A preliminary survey was applied from February 17, 2022, to March 6, 2022. The preliminary study aimed to identify improvements in the survey. Some respondents suggested improvements to the agreement consent. Other users indicated improvements in the use of colors. After including these changes in the survey, we applied the final version of the survey between May 10 and 30, 2022. It was promoted through the Facebook (2.2K followers), Twitter (10K followers), and Instagram (2.5K followers) accounts of the Millennium Institute of Foundational Research on Data ( It was also promoted through a mainstream media outlet.Footnote 2 A total of 277 people responded to the survey. Each subject had the opportunity to review all paired questions but also had the option to leave the survey early. In total, 3451 paired answers were recorded, with an average of 12.5 paired questions per respondent.

For each factor of analysis (method, territorial unit, and type of feature), we aggregated the respondents’ answers at the level of each factor, computing the number of preferences for each option. Since the questions are paired, we applied a two-sided cumulative binomial test for each setting with a fair coin toss as the null hypothesis. Tables 3, 4, and 5 show the results of the study by factor. The users’ preference is indicated with bold fonts if the trend is significant (i.e., with a null hypothesis rejected). The last columns show the p-value of the statistical test (the likelihood of the sample result if the null hypothesis were true) and the confidence interval for the true probability of fair coin toss at 95% for the first variable.

Table 3 Results obtained for type of feature from the survey
Table 4 Results obtained for method from the survey
Table 5 Results obtained for territorial unit from the survey

Table 3 shows that the social variables produce better partitions than all the features combined.

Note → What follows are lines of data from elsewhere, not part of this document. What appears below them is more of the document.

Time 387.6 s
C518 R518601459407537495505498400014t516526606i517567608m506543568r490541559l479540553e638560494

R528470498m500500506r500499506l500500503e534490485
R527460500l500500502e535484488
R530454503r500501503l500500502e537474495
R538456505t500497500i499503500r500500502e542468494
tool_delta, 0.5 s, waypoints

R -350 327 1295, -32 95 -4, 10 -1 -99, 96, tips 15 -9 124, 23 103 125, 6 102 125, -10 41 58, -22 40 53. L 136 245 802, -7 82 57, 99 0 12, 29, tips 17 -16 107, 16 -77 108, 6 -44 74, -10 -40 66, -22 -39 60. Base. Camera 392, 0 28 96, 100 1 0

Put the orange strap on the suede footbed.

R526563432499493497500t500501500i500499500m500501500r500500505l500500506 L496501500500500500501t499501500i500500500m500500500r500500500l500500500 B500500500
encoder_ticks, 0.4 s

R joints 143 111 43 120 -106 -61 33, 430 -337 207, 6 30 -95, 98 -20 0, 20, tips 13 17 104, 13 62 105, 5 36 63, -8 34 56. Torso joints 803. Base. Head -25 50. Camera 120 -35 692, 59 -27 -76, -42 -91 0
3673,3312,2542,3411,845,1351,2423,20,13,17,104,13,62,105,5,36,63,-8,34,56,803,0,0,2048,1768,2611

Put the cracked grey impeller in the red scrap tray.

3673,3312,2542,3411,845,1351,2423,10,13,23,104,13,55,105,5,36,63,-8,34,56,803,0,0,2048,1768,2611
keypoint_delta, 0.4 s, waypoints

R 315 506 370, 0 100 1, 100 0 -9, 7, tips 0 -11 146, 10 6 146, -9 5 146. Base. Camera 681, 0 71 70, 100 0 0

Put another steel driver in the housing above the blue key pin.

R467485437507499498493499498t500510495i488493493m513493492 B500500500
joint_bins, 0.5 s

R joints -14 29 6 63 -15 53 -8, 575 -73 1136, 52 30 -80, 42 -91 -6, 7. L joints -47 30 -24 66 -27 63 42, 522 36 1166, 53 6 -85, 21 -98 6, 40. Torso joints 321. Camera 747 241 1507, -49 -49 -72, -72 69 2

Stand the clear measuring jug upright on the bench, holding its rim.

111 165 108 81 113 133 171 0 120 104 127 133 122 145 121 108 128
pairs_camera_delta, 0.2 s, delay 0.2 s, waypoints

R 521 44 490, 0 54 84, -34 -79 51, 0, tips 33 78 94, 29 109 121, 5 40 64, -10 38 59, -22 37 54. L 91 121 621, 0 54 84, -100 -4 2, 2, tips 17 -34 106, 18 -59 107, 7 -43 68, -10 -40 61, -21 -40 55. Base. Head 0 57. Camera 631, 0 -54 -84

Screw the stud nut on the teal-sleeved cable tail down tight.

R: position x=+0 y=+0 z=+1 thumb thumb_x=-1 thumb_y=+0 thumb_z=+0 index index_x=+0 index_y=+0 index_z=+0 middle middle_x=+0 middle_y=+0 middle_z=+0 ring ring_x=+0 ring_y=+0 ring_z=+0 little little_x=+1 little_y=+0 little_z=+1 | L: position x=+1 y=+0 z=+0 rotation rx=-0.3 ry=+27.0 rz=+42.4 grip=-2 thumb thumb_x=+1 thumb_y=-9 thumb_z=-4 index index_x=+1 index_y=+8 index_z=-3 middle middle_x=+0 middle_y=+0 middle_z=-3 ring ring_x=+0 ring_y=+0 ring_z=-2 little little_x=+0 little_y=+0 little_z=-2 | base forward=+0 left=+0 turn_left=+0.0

These differences are noticeable at the global level and when the maps are built using blocks or GMM. Respondents preferred maps based on all features versus visual features only. The differences in this comparison are significant for all experimental settings. Respondents preferred maps based on all features versus land use features only. These differences are noticeable at the global level, when maps are built using GMM or DMON, and at the block level of aggregation.

Table 4 shows that more users prefer DMON-generated maps versus GMM. This preference becomes noticeable at the block level when using all features and at the local level of aggregation. When using only social, visual, or land use features, the difference between DMON and GMM is not significant.

Table 5 shows that respondents prefer the maps generated using features aggregated at the level of individuals. This trend is persistent across the experiments, with significant differences in favor of the individual level for almost all factors.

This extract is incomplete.